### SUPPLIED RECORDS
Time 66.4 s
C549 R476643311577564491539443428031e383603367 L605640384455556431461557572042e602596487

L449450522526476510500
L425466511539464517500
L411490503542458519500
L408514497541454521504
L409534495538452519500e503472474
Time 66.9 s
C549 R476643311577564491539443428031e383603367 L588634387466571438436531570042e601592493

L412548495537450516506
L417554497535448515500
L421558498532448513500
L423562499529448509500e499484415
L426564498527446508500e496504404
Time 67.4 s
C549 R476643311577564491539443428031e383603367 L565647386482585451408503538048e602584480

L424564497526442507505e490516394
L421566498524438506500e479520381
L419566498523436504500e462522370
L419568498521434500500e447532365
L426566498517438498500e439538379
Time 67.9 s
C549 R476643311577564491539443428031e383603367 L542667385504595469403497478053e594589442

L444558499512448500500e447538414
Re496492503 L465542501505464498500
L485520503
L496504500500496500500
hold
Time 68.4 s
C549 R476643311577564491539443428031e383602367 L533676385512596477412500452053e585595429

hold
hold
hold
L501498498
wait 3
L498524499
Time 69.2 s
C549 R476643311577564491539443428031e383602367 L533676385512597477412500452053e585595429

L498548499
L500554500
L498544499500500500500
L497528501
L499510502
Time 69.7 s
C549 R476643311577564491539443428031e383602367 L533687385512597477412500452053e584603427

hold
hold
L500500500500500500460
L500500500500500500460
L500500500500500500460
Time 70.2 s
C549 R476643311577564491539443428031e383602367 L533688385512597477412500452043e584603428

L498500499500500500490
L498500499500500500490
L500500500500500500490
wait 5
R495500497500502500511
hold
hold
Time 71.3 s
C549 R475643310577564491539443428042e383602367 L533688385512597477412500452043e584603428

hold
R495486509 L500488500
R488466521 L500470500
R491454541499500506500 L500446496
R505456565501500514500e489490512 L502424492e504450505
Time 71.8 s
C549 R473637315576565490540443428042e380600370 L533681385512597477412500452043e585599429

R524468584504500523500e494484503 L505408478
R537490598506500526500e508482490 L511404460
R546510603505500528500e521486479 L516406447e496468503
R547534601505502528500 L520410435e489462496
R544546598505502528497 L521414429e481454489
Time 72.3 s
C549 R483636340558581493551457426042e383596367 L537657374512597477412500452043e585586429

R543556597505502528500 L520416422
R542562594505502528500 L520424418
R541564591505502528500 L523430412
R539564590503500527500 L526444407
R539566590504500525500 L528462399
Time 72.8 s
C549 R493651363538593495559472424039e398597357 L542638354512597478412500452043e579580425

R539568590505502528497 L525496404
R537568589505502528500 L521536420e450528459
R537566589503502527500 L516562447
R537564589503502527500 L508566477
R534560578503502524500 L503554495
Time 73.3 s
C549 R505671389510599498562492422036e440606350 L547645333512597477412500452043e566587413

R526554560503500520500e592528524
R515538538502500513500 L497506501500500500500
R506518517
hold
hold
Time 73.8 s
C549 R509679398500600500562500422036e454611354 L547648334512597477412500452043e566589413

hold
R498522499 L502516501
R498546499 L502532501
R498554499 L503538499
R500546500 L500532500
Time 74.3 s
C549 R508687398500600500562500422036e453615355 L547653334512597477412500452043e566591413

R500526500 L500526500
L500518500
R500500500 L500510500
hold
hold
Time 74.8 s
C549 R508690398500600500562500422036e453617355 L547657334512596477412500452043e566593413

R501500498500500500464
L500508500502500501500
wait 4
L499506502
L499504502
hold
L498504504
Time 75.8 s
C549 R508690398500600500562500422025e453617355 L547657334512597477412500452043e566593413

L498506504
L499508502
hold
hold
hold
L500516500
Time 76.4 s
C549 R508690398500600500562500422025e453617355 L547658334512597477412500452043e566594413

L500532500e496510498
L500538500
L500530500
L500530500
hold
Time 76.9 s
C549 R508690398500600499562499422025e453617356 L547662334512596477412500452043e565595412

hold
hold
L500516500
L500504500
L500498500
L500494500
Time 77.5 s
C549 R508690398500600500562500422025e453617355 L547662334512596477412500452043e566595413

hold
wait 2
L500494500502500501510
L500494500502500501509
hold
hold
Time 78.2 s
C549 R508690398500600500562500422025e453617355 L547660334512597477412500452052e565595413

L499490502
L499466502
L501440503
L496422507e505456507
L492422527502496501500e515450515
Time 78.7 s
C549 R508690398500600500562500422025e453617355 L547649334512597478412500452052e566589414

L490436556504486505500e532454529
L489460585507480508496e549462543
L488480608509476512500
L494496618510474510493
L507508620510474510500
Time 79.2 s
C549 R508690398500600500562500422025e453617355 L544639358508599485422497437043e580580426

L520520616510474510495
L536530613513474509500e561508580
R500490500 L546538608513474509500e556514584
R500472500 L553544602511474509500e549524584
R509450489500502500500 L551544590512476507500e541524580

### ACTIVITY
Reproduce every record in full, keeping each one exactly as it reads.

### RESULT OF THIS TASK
Time 66.4 s
C549 R476643311577564491539443428031e383603367 L605640384455556431461557572042e602596487

L449450522526476510500
L425466511539464517500
L411490503542458519500
L408514497541454521504
L409534495538452519500e503472474
Time 66.9 s
C549 R476643311577564491539443428031e383603367 L588634387466571438436531570042e601592493

L412548495537450516506
L417554497535448515500
L421558498532448513500
L423562499529448509500e499484415
L426564498527446508500e496504404
Time 67.4 s
C549 R476643311577564491539443428031e383603367 L565647386482585451408503538048e602584480

L424564497526442507505e490516394
L421566498524438506500e479520381
L419566498523436504500e462522370
L419568498521434500500e447532365
L426566498517438498500e439538379
Time 67.9 s
C549 R476643311577564491539443428031e383603367 L542667385504595469403497478053e594589442

L444558499512448500500e447538414
Re496492503 L465542501505464498500
L485520503
L496504500500496500500
hold
Time 68.4 s
C549 R476643311577564491539443428031e383602367 L533676385512596477412500452053e585595429

hold
hold
hold
L501498498
wait 3
L498524499
Time 69.2 s
C549 R476643311577564491539443428031e383602367 L533676385512597477412500452053e585595429

L498548499
L500554500
L498544499500500500500
L497528501
L499510502
Time 69.7 s
C549 R476643311577564491539443428031e383602367 L533687385512597477412500452053e584603427

hold
hold
L500500500500500500460
L500500500500500500460
L500500500500500500460
Time 70.2 s
C549 R476643311577564491539443428031e383602367 L533688385512597477412500452043e584603428

L498500499500500500490
L498500499500500500490
L500500500500500500490
wait 5
R495500497500502500511
hold
hold
Time 71.3 s
C549 R475643310577564491539443428042e383602367 L533688385512597477412500452043e584603428

hold
R495486509 L500488500
R488466521 L500470500
R491454541499500506500 L500446496
R505456565501500514500e489490512 L502424492e504450505
Time 71.8 s
C549 R473637315576565490540443428042e380600370 L533681385512597477412500452043e585599429

R524468584504500523500e494484503 L505408478
R537490598506500526500e508482490 L511404460
R546510603505500528500e521486479 L516406447e496468503
R547534601505502528500 L520410435e489462496
R544546598505502528497 L521414429e481454489
Time 72.3 s
C549 R483636340558581493551457426042e383596367 L537657374512597477412500452043e585586429

R543556597505502528500 L520416422
R542562594505502528500 L520424418
R541564591505502528500 L523430412
R539564590503500527500 L526444407
R539566590504500525500 L528462399
Time 72.8 s
C549 R493651363538593495559472424039e398597357 L542638354512597478412500452043e579580425

R539568590505502528497 L525496404
R537568589505502528500 L521536420e450528459
R537566589503502527500 L516562447
R537564589503502527500 L508566477
R534560578503502524500 L503554495
Time 73.3 s
C549 R505671389510599498562492422036e440606350 L547645333512597477412500452043e566587413

R526554560503500520500e592528524
R515538538502500513500 L497506501500500500500
R506518517
hold
hold
Time 73.8 s
C549 R509679398500600500562500422036e454611354 L547648334512597477412500452043e566589413

hold
R498522499 L502516501
R498546499 L502532501
R498554499 L503538499
R500546500 L500532500
Time 74.3 s
C549 R508687398500600500562500422036e453615355 L547653334512597477412500452043e566591413

R500526500 L500526500
L500518500
R500500500 L500510500
hold
hold
Time 74.8 s
C549 R508690398500600500562500422036e453617355 L547657334512596477412500452043e566593413

R501500498500500500464
L500508500502500501500
wait 4
L499506502
L499504502
hold
L498504504
Time 75.8 s
C549 R508690398500600500562500422025e453617355 L547657334512597477412500452043e566593413

L498506504
L499508502
hold
hold
hold
L500516500
Time 76.4 s
C549 R508690398500600500562500422025e453617355 L547658334512597477412500452043e566594413

L500532500e496510498
L500538500
L500530500
L500530500
hold
Time 76.9 s
C549 R508690398500600499562499422025e453617356 L547662334512596477412500452043e565595412

hold
hold
L500516500
L500504500
L500498500
L500494500
Time 77.5 s
C549 R508690398500600500562500422025e453617355 L547662334512596477412500452043e566595413

hold
wait 2
L500494500502500501510
L500494500502500501509
hold
hold
Time 78.2 s
C549 R508690398500600500562500422025e453617355 L547660334512597477412500452052e565595413

L499490502
L499466502
L501440503
L496422507e505456507
L492422527502496501500e515450515
Time 78.7 s
C549 R508690398500600500562500422025e453617355 L547649334512597478412500452052e566589414

L490436556504486505500e532454529
L489460585507480508496e549462543
L488480608509476512500
L494496618510474510493
L507508620510474510500
Time 79.2 s
C549 R508690398500600500562500422025e453617355 L544639358508599485422497437043e580580426

L520520616510474510495
L536530613513474509500e561508580
R500490500 L546538608513474509500e556514584
R500472500 L553544602511474509500e549524584
R509450489500502500500 L551544590512476507500e541524580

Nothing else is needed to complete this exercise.